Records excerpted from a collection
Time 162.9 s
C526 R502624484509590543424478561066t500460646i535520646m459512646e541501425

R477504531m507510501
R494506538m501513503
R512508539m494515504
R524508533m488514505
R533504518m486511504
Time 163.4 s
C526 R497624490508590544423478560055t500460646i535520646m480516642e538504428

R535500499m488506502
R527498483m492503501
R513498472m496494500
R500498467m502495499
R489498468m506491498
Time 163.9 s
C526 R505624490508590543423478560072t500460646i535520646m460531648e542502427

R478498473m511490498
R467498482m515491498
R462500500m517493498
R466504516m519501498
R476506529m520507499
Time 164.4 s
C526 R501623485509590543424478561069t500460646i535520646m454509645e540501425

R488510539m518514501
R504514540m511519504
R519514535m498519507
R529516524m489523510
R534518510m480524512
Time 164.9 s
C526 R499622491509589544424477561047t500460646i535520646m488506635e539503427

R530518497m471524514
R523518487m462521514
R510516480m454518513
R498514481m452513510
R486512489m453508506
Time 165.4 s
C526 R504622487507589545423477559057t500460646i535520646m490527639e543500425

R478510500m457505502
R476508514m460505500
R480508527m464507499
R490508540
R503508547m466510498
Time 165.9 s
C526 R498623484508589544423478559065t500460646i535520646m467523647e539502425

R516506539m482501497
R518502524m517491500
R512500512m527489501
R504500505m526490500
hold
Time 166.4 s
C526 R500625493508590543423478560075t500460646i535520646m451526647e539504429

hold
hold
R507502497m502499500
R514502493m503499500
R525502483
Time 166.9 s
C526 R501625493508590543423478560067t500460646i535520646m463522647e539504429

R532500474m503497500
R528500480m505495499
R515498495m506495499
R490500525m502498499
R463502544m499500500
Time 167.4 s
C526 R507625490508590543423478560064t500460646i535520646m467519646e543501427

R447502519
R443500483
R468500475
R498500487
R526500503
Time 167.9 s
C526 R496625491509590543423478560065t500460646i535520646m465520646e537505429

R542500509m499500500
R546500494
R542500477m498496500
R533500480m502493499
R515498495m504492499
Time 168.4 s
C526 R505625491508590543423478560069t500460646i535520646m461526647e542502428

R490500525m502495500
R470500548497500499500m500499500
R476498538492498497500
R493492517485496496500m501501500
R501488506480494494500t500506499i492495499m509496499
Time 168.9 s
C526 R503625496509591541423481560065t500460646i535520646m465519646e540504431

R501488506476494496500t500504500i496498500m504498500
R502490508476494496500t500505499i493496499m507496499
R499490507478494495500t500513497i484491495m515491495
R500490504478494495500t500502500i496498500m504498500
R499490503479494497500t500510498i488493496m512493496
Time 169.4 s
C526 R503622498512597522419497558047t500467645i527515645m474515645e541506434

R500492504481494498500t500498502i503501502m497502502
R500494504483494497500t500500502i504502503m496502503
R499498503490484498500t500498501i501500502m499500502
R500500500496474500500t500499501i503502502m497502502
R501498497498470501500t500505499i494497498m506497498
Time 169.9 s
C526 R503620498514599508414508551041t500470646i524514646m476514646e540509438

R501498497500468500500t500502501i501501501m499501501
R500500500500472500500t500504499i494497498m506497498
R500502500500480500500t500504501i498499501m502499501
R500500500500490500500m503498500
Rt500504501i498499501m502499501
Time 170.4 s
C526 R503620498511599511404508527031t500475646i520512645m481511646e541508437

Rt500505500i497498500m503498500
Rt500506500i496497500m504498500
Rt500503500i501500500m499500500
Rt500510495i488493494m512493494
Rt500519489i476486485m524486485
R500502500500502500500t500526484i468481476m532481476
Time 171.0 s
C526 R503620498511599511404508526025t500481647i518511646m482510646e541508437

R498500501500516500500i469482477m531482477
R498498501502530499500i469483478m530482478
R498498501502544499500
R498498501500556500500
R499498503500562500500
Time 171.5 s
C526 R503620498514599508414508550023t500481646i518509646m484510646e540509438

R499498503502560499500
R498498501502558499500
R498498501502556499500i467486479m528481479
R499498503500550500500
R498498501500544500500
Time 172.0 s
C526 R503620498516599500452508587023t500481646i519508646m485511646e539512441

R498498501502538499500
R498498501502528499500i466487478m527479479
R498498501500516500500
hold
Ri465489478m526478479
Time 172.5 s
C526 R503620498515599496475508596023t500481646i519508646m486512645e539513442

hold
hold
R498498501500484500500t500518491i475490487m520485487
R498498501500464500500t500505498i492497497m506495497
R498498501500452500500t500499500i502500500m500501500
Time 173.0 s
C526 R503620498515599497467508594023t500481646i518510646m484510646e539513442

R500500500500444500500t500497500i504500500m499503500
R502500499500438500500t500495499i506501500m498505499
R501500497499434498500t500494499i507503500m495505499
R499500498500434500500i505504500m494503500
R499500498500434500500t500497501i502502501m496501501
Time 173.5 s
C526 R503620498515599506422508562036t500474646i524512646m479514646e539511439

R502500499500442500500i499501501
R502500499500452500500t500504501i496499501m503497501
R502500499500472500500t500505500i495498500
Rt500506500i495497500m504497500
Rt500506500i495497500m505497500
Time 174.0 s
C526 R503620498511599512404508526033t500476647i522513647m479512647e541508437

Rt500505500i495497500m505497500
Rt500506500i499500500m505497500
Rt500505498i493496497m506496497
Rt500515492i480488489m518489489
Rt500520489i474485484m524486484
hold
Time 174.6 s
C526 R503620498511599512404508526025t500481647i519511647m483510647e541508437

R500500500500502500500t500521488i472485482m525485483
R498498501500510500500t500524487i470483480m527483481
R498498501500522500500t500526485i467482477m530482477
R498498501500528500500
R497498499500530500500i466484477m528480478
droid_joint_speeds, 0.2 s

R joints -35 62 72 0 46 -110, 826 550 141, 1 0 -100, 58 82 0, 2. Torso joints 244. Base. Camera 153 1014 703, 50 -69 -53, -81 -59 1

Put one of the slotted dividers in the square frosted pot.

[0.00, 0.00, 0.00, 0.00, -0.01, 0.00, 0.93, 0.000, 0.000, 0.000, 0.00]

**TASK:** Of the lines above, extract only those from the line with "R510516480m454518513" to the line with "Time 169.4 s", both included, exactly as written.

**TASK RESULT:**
R510516480m454518513
R498514481m452513510
R486512489m453508506
Time 165.4 s
C526 R504622487507589545423477559057t500460646i535520646m490527639e543500425

R478510500m457505502
R476508514m460505500
R480508527m464507499
R490508540
R503508547m466510498
Time 165.9 s
C526 R498623484508589544423478559065t500460646i535520646m467523647e539502425

R516506539m482501497
R518502524m517491500
R512500512m527489501
R504500505m526490500
hold
Time 166.4 s
C526 R500625493508590543423478560075t500460646i535520646m451526647e539504429

hold
hold
R507502497m502499500
R514502493m503499500
R525502483
Time 166.9 s
C526 R501625493508590543423478560067t500460646i535520646m463522647e539504429

R532500474m503497500
R528500480m505495499
R515498495m506495499
R490500525m502498499
R463502544m499500500
Time 167.4 s
C526 R507625490508590543423478560064t500460646i535520646m467519646e543501427

R447502519
R443500483
R468500475
R498500487
R526500503
Time 167.9 s
C526 R496625491509590543423478560065t500460646i535520646m465520646e537505429

R542500509m499500500
R546500494
R542500477m498496500
R533500480m502493499
R515498495m504492499
Time 168.4 s
C526 R505625491508590543423478560069t500460646i535520646m461526647e542502428

R490500525m502495500
R470500548497500499500m500499500
R476498538492498497500
R493492517485496496500m501501500
R501488506480494494500t500506499i492495499m509496499
Time 168.9 s
C526 R503625496509591541423481560065t500460646i535520646m465519646e540504431

R501488506476494496500t500504500i496498500m504498500
R502490508476494496500t500505499i493496499m507496499
R499490507478494495500t500513497i484491495m515491495
R500490504478494495500t500502500i496498500m504498500
R499490503479494497500t500510498i488493496m512493496
Time 169.4 s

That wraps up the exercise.